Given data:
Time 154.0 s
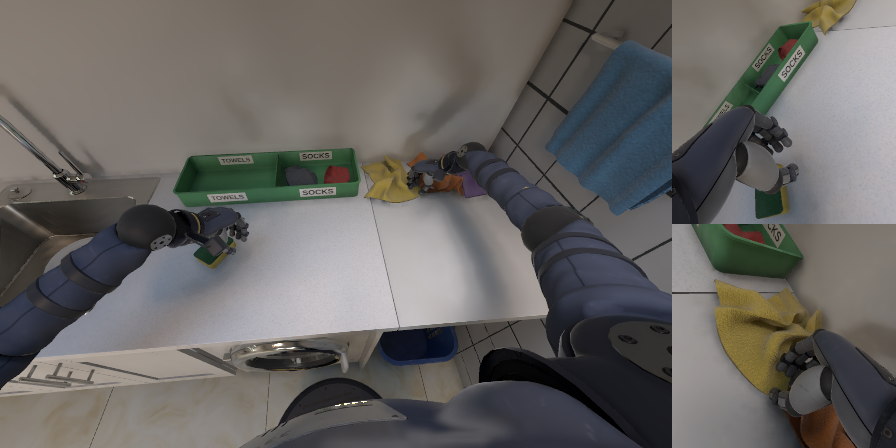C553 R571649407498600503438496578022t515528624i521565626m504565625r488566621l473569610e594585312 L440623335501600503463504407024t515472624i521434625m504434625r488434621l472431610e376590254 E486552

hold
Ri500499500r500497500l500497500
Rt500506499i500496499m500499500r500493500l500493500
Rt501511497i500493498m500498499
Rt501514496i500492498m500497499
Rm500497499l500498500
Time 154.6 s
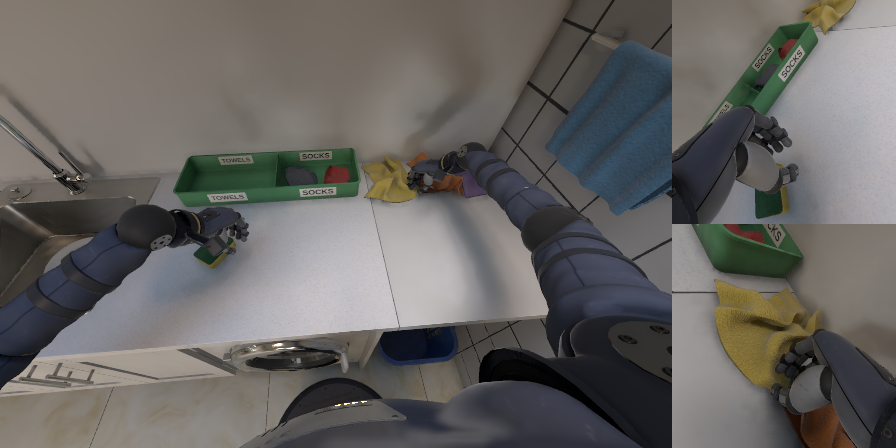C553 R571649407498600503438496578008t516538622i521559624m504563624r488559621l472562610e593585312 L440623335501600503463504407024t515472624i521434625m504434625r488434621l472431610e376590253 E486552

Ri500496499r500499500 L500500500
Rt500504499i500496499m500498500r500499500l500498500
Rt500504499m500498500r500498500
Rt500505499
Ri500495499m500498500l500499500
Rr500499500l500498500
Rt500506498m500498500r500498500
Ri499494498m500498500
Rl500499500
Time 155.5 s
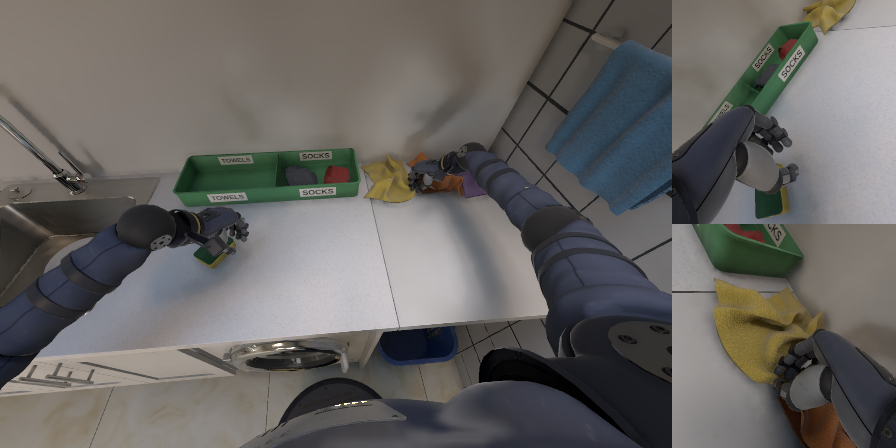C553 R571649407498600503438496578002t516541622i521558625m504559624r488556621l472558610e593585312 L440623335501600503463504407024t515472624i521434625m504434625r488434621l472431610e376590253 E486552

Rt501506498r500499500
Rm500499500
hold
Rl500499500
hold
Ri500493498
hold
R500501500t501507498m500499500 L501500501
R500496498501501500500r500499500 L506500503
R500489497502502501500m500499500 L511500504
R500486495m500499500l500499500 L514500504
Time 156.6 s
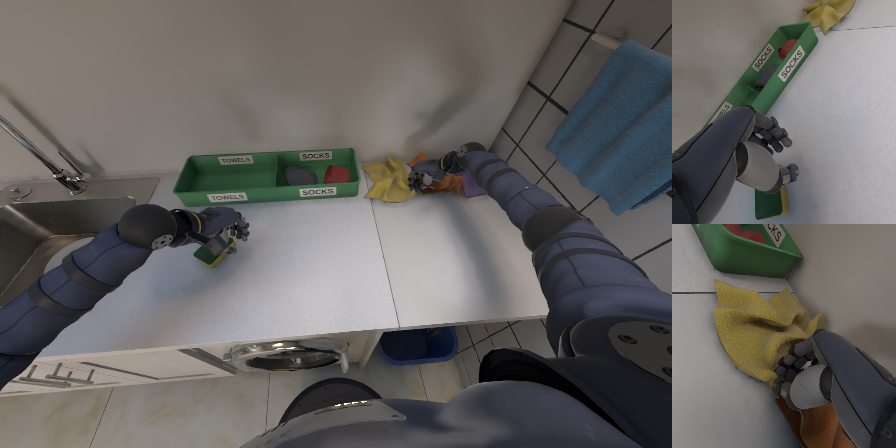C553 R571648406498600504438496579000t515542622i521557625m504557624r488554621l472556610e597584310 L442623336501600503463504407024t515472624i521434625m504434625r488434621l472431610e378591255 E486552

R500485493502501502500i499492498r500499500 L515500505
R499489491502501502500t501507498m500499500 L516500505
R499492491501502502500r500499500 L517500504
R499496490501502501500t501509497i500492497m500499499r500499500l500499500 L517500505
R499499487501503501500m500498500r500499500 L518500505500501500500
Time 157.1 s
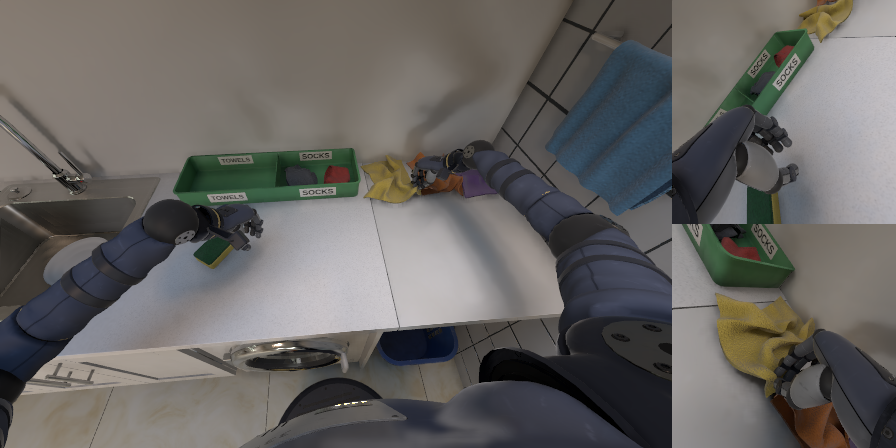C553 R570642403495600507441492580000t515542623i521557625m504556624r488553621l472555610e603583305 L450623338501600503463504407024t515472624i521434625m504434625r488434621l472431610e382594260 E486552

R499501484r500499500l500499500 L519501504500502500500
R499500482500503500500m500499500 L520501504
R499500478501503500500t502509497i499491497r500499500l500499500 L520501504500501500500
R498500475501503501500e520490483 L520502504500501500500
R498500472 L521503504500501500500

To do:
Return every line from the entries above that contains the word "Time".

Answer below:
Time 154.0 s
Time 154.6 s
Time 155.5 s
Time 156.6 s
Time 157.1 s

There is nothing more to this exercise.